Basically, what we have here is a way for computers to look at satellite images and figure out what they’re showing us like if it’s a forest or a parking lot or something in between.

Now, before we dive into the details of how this works, let me explain why vision transformers are so great for this task. Unlike traditional computer vision methods that rely on convolutional neural networks (CNNs), which process images by breaking them down into smaller and smaller pieces, vision transformers use a different approach called self-attention.

Self-attention allows the model to focus on specific parts of an image without having to explicitly identify those parts first kind of like how our brains can instantly recognize faces in a crowd without having to scan every single person’s face individually. This makes vision transformers much more efficient and accurate than CNNs, especially when dealing with large-scale datasets or complex scenes.

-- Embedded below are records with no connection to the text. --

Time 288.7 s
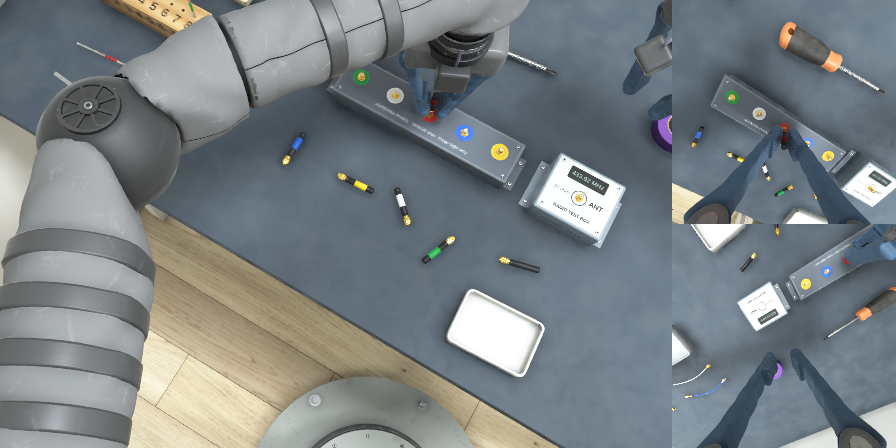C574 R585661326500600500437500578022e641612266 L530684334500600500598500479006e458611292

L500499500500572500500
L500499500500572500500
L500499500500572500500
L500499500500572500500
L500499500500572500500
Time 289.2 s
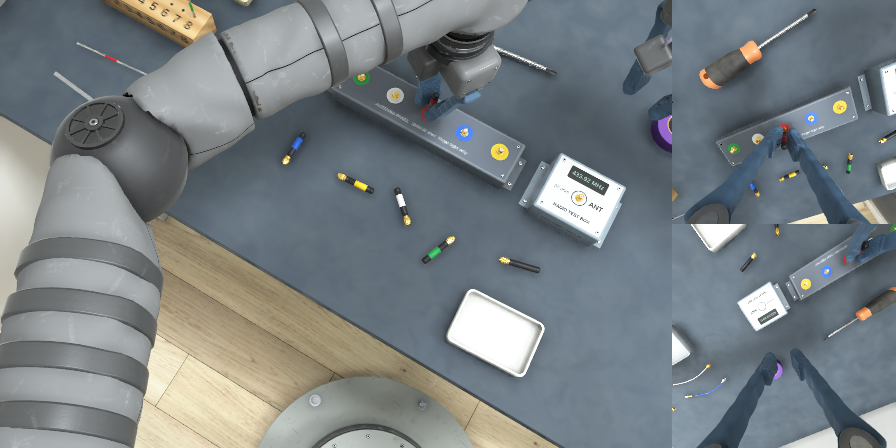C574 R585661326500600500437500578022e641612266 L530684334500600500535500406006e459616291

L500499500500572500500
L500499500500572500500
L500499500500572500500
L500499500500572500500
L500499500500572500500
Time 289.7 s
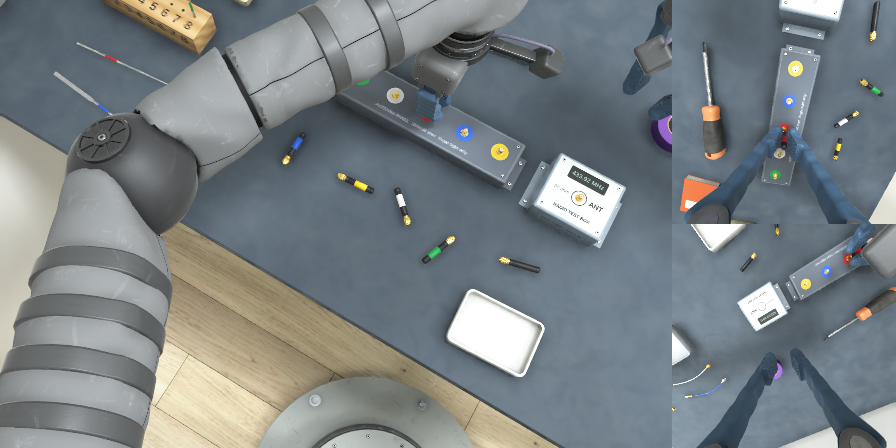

So, let me walk you through the process step by step:

1. First, we load our satellite images into memory (or “memory” in this case is actually a fancy computer chip called a GPU). These images are usually pretty big like 256×256 pixels or more so it’s important to make sure they fit within the available memory space.

2. Next, we preprocess the images by converting them into a format that our model can understand (i.e., turning each pixel value into a number between 0 and 1). This is called normalization or standardization, depending on who you ask.

3. Then, we feed these preprocessed images through our vision transformer model, which consists of several layers of self-attention blocks (also known as “transformer encoders”). Each block takes in an input sequence and outputs a new sequence that has been transformed by applying the attention mechanism to it.

4. The output sequences from each block are then concatenated together to form a final feature vector, which is used for classification purposes. This process is called “pooling” or “max pooling”, depending on who you ask.

5. Finally, we pass this feature vector through a fully connected layer (also known as a “dense layer”) that converts it into a set of probabilities one probability for each possible class label in our dataset. These probabilities are then used to make predictions about which class the input image belongs to.

That’s how vision transformers work in a nutshell. Of course, there are many more details and nuances that go into making this process work well for satellite images specifically but hopefully this gives you a good idea of what’s going on under the hood.